[outages] News item: Blackberry services down worldwide, Egypt affected (not N.A.)

Wed Oct 12 15:54:48 UTC 2011

+1
On Oct 12, 2011 11:51 AM, <Valdis.Kletnieks at vt.edu> wrote:

> On Wed, 12 Oct 2011 09:52:02 CDT, -Hammer- said:
> > What kills me is what they have told the public. The lost a "core
> > switch". I don't know if they actually mean network switch or not but
> > I'm pretty sure any of us that work on an enterprise environment know
> > how to factor N+1 just for these types of days. And then the backup
> > solution failed?
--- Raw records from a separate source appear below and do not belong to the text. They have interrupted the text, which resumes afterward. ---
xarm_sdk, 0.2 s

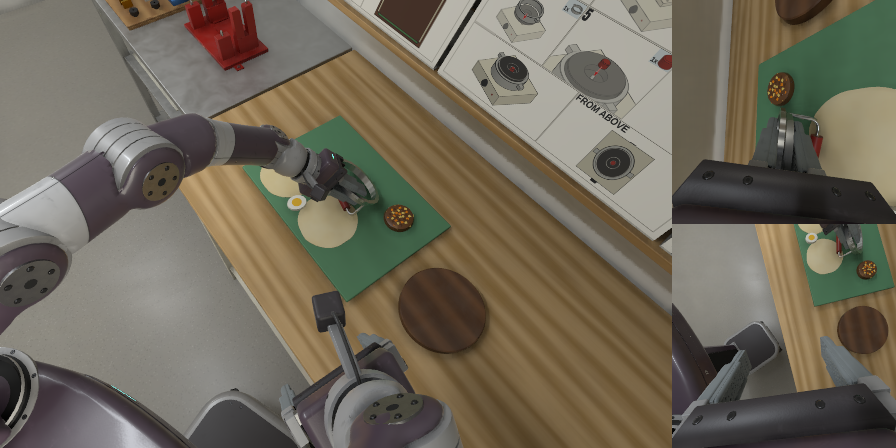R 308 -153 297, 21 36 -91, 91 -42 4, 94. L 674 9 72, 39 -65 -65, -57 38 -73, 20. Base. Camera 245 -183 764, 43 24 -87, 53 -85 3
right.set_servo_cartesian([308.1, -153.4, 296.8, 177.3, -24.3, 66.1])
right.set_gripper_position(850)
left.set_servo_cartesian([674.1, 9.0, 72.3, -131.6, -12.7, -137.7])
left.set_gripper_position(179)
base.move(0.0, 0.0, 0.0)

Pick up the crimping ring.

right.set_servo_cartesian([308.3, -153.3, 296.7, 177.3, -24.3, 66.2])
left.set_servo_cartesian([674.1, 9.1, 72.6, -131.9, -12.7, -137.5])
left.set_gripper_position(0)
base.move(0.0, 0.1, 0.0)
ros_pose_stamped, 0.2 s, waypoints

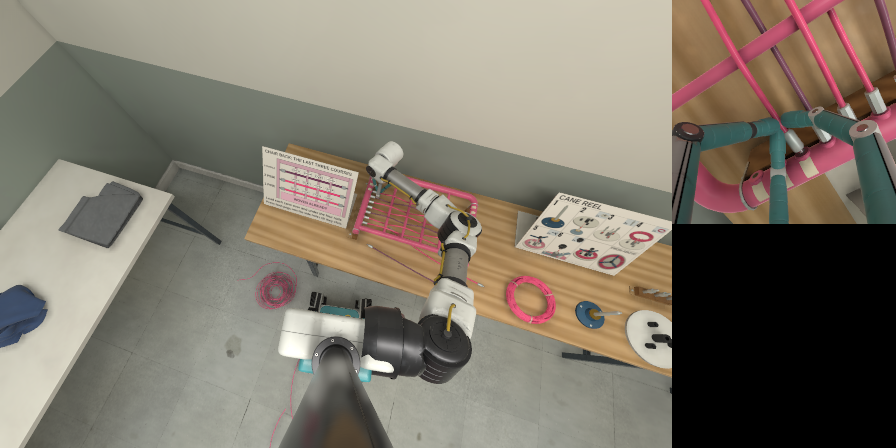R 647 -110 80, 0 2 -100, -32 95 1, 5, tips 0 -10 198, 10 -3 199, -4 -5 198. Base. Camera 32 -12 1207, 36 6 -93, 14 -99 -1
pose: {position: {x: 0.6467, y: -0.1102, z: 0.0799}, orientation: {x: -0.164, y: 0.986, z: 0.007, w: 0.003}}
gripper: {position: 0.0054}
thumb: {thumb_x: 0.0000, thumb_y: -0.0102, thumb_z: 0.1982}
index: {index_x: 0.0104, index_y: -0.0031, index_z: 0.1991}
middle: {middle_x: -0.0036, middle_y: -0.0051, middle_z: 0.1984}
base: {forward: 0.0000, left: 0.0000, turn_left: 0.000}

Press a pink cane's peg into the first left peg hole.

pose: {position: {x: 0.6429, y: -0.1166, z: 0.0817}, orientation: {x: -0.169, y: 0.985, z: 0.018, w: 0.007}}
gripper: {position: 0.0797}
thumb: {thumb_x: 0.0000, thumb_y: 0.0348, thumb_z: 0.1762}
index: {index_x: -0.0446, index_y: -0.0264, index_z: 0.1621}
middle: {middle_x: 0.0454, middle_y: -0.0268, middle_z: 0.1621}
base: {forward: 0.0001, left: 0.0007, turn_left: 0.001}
I'm not buying it either.
>
> Yeah, and that extra comma in the one config file that didn't make a
> difference
> when you tested the failover in the lab *never* makes a difference when it
> hits
> in the production network, right?  Or they changed the config of the
> primary and
> it didn't get propogated just right to the backup, or they had mismatched
> firmware
> levels on blades in the blades on the primary and backup switches, so
> traffic that
> didn't tickle a bug on the primary blades caused the blade to crash on the
> backup,
> or...
>
> Anybody on this list who's been around long enough probably has enough "We
> should have had N+2 because the N+1'th device failed too" stories to drain
> *several* pitchers of beer at a good pub... I've even had one case where my
> butt got *saved* from a ohnosecond-class whoops because the N+1'th device
> *was*
> crashed (stomped a config file, it replicated, was able to salvage a copy
> from
> a device that didn't replicate because it was down at the time).
>
>